Here Is Why Many Fear More Bloodshed in Darfur

Overshadowed by the fighting in Ukraine and Gaza, Sudan’s brutal civil war has been spreading for months across the western Darfur region, where atrocities were seared into international consciousness 20 years ago.

Now global attention is starting to focus on the siege of a city in Darfur, where chaotic violence has stoked fears of another ethnic slaughter, and even genocide.

Here is what we know.

The battle for the city of El Fasher, the capital of North Darfur, may have made the war too big to ignore. The U.N. Security Council, in a near-unanimous vote, has demanded an end to the siege there.

As hostile forces close in on the city, one of the biggest in Darfur, an analysis of satellite and video imagery by The New York Times has found that thousands of homes have been razed and tens of thousands of people forced to flee.

The fighters are part of a paramilitary group known as the Rapid Support Forces. Given their history — they are successors to the janjaweed militias that once brutalized civilians — and accounts of a massacre in another city last fall, many fear the worst.

If the city falls, what had largely been a military clash could descend into ethnic slaughter like the violence Darfur endured in the early 2000s, when the janjaweed, who are Arab, set upon ethnic Africans. The United Nations estimated that 300,000 people were killed in the genocide.

“The situation today bears all the marks of risk of genocide,” said Alice Wairimu Nderitu, the top United Nations official on genocide prevention.

The fighters, waging a pitched civil war with Sudanese government soldiers, have seized control of the main highway. That has largely cut off food — and not just to El Fasher, a supply hub for a region already grappling with famine. At one displacement camp recently, a child died of malnutrition every two hours, doctors said.

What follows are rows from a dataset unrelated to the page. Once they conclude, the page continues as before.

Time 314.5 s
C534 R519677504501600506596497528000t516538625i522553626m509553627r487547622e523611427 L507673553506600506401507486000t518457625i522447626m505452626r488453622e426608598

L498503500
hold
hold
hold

Medical care, too, is in short supply, with hospitals forced to close in the face of marauding fighters.

Fearing the violence, many residents have walked up to 180 miles in search of safety.

But the road is filled with danger. The temperatures reach more than 120 degrees Fahrenheit, or 49 Celsius. Many women report having been sexually assaulted en route. And even when people make it to their destinations, they often find that food and medicine are in short supply there, too.

Watching the arrivals is “truly heart-wrenching,” said one doctor in East Darfur.

The International Criminal Court, which brought charges against Sudanese officials after the genocide two decades ago, says it is looking closely to determine what is happening now.

The Hague-based court, established in 2002 under the Rome Statute, an international treaty ratified by 124 countries, has issued an appeal for evidence of atrocities.

Some of the fighters of the Rapid Support Forces are making that job easier. Instead of trying to conceal the razing of homes and mistreatment of civilians, they record it.

Then they post the videos on social media.